Making a gaming app that hooks your audience: 05 KEY COMPONENTS!

As a part of the process of creating a new game, it is very important to keep certain points in mind that help to make it more engaging and productive at the same time.

Let us take a quick look at these considerations and how one can design a game that is engaging and interesting;

01. Develop for “micro-sessions”:

As a developer, you would like to make something that allows users to accomplish something meaningful in a remarkably short period of time — most of the most addictive games are built in this way. One of the key themes of the more successful games is that you are able to get incremental rewards very quickly. A major factor behind any game’s massive success is the simplicity with which it makes something seemingly complicated easy to do.

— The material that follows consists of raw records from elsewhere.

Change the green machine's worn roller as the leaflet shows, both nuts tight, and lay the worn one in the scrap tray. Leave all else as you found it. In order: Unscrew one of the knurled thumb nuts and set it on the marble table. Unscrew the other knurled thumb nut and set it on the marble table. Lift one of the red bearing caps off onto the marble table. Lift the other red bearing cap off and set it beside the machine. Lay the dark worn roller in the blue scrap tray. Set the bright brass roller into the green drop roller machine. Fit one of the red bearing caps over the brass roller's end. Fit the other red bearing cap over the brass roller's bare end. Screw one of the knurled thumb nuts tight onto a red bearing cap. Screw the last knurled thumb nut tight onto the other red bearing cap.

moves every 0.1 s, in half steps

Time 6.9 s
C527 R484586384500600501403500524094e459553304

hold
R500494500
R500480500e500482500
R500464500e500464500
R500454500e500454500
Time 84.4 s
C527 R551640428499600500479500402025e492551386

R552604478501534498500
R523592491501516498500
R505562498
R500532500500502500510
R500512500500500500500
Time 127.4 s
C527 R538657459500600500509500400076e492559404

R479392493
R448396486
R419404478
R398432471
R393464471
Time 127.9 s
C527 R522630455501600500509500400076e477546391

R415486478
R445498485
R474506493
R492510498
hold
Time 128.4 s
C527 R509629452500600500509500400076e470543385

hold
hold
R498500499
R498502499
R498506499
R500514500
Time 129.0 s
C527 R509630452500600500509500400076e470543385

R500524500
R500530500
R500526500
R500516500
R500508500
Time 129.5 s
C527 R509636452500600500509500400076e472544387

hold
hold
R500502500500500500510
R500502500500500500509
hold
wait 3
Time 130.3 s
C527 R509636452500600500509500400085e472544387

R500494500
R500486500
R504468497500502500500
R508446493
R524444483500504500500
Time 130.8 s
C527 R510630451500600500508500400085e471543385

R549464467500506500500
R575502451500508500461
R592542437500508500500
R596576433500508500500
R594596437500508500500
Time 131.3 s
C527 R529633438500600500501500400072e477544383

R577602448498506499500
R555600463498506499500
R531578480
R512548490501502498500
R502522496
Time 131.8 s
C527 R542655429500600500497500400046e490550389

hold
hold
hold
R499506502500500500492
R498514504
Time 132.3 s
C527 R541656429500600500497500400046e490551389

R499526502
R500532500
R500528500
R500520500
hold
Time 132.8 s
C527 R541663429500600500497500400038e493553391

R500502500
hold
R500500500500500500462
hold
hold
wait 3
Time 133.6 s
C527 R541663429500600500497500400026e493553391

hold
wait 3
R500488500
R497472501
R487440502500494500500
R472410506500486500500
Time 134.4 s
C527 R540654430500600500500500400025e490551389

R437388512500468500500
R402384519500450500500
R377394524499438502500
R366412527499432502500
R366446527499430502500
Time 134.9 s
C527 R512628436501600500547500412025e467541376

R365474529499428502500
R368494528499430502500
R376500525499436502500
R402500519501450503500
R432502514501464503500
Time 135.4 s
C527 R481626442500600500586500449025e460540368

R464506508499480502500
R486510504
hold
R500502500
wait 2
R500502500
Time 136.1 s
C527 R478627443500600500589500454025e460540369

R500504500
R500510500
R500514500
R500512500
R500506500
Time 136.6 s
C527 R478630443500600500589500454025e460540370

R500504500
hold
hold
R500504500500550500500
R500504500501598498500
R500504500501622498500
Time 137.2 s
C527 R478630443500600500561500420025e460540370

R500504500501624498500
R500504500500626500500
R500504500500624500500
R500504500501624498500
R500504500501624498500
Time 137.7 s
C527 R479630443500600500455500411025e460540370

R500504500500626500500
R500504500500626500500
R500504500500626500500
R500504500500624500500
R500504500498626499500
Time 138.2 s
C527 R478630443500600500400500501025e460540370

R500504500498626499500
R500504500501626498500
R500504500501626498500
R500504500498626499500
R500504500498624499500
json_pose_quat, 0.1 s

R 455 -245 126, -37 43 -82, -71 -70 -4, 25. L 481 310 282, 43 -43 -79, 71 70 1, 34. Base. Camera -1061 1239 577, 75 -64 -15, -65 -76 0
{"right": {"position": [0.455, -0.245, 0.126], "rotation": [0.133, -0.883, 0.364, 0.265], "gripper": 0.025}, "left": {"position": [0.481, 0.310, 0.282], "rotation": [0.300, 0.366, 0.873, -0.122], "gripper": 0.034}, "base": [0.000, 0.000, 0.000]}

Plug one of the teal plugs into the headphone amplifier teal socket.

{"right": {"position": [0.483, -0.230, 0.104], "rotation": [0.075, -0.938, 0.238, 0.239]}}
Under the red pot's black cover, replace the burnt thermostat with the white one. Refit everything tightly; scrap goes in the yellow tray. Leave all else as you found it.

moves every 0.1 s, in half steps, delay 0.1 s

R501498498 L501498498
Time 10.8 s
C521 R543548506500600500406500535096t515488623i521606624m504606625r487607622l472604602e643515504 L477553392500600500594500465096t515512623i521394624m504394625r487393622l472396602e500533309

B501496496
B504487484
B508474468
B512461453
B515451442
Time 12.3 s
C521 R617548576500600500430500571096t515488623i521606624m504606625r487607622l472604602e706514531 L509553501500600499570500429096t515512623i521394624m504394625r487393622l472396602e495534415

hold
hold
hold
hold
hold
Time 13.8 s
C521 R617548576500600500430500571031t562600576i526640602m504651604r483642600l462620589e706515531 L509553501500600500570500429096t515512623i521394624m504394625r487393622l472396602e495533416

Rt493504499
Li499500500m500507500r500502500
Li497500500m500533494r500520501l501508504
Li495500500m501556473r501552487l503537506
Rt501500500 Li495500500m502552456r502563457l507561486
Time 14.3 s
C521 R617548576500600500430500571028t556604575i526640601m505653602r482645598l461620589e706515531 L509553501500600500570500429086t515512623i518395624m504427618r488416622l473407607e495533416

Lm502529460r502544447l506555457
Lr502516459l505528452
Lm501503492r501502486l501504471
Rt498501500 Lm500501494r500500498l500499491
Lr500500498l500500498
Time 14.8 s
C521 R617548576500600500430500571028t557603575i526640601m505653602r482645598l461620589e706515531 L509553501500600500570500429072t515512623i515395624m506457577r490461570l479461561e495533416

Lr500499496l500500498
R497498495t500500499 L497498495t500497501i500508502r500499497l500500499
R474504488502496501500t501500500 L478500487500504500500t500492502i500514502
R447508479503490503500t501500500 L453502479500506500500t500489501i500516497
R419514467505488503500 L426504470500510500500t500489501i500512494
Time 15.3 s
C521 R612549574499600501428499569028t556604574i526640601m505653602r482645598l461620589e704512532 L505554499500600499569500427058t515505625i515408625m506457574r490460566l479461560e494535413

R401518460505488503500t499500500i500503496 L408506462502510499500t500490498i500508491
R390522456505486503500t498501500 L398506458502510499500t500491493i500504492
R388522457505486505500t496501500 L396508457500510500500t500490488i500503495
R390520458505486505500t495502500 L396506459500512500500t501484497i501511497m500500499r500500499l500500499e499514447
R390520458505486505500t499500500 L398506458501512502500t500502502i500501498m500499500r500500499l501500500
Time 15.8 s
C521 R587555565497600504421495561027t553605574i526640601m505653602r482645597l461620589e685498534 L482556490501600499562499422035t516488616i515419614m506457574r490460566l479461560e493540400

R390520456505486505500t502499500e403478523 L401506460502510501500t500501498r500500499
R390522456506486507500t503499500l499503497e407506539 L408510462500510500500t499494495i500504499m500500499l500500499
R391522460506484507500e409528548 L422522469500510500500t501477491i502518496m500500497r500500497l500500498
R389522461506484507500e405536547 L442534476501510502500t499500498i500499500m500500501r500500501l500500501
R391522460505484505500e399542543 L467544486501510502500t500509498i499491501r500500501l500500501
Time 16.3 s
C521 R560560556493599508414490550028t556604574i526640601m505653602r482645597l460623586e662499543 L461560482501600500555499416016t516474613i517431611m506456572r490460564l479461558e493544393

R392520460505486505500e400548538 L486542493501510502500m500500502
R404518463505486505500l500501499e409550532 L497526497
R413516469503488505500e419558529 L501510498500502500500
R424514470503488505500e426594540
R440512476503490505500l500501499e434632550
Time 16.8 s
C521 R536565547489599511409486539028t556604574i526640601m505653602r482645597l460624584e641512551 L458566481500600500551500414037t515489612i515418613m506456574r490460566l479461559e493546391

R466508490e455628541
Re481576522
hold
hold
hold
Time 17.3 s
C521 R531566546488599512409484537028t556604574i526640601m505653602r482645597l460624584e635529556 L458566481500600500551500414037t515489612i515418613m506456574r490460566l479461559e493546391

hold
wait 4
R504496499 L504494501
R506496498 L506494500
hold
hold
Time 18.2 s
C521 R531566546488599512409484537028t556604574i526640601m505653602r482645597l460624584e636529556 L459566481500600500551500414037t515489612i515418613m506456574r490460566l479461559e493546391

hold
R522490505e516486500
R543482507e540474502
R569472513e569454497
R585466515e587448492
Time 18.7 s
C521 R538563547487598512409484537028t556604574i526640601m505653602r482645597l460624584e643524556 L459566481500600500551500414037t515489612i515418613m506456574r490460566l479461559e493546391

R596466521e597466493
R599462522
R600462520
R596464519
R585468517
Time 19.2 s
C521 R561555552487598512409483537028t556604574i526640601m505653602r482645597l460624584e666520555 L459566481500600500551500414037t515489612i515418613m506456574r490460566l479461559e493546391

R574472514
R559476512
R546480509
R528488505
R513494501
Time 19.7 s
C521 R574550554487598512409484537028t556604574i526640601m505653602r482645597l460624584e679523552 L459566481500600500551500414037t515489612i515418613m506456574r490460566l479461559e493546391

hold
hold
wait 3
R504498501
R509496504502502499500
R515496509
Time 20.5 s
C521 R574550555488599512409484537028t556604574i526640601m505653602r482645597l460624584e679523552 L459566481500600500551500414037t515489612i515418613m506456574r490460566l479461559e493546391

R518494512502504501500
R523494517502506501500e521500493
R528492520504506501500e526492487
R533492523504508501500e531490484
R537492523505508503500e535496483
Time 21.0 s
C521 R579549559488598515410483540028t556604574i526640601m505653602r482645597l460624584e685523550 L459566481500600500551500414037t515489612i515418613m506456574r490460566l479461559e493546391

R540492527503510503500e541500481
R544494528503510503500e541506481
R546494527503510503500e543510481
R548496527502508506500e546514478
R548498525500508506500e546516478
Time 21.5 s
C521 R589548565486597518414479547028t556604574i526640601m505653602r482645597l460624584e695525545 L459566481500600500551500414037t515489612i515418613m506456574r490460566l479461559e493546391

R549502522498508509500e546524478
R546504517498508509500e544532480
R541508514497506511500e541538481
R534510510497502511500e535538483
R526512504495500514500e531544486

There is a “footnote” to this point, which is the fact that it is essential to get users to a “wow” moment with the game as soon as possible when they play it for the FIRST time. That’s what’ll bring them back a second time around.

02. Create a great first splash screen:

Developing mobile games that are truly successful requires more than just great ideas and beautiful storytelling. The Zork trilogy, a text-based adventure game from the 90s, captured imagination back then, but today’s mobile users expect much more. Visually, you should be on top of your game. It does not hurt to have killer sound effects and music as well, if you plan to use headphones.

Swing Copters 2 is one of our favorite recent examples of mobile gaming that looks amazing. It was created by the same team that made Flappy Bird, an excruciatingly difficult game that is incredibly addicting.

03. Make sure the onboarding experience is absolutely perfect:

If there were ever an exception to the rule that “perfect is the enemy of good,” mobile game onboarding would be it. It must feel like you woke up like Beyonce.

Mobile apps leave a lasting impression — or last impression in some cases. Whether your game ends up in the digital recycling bin or sticks around for everything it has to offer depends heavily on the onboarding experience.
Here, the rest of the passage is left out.